バードマンがず~~っとフィルムを回しっぱなしのように見せていたとするなら
セッションは最初から最後までず~~っと”緊張感でこっちがピーンと張り詰めたままで見てた”という。
充実の1本だったなという意味ではこっちが上か。バードマンも結構好きだったんだけどね。(^_^;)
世界的なジャズドラマーを目指して名門音楽学校に入学したニーマンは、伝説の教師と言われるフレッチャーと出会う。
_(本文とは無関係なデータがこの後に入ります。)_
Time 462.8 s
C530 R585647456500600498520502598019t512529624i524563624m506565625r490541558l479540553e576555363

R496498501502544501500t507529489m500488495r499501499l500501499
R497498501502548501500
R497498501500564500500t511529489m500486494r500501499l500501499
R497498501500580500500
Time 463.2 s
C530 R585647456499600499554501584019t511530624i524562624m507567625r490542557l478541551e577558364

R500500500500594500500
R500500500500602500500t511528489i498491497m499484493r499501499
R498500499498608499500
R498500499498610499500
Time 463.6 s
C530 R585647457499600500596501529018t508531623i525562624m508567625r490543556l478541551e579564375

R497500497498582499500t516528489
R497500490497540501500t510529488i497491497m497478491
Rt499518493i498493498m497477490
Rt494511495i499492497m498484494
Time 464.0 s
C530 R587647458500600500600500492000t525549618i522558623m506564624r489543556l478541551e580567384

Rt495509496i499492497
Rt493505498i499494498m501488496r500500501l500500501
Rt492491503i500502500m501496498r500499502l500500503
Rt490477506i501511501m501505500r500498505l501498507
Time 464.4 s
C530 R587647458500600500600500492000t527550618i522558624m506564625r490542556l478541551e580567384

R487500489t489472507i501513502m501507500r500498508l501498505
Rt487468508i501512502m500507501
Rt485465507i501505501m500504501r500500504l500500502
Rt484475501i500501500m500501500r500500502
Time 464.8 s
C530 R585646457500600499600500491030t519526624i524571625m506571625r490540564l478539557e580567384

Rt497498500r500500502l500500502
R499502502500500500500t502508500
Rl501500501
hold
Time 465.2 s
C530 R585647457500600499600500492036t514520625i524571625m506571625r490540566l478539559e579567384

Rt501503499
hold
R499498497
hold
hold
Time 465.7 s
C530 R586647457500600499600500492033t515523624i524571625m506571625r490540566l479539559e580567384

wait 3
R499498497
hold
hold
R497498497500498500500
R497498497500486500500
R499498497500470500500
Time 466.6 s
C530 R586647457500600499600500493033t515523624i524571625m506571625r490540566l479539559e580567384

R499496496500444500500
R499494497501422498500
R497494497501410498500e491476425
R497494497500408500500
これがまずニーマンにとっては最初の1歩だったわけなんだけども、
完璧を求めるフレッチャーはま~ボロクソ。椅子は投げるわ罵声を浴びせるわ。
どこが悪いのか指摘して怒るだけならまだついていけるけど、とにかく口が悪いし怒鳴りまくっててね~。(^_^;)
ただ、そんだけ口が悪くても
あ~この人は本気ですごい生徒を育てようとしてるんだよな~ってのが
なんとなくはわかるのね、第三者の目でみるぶんには。
それって、このJKシモンズって俳優さんの持つ何かに
わずかではあっても生徒に対する期待とか愛情とかを感じ取れたからかもしれないんだけども。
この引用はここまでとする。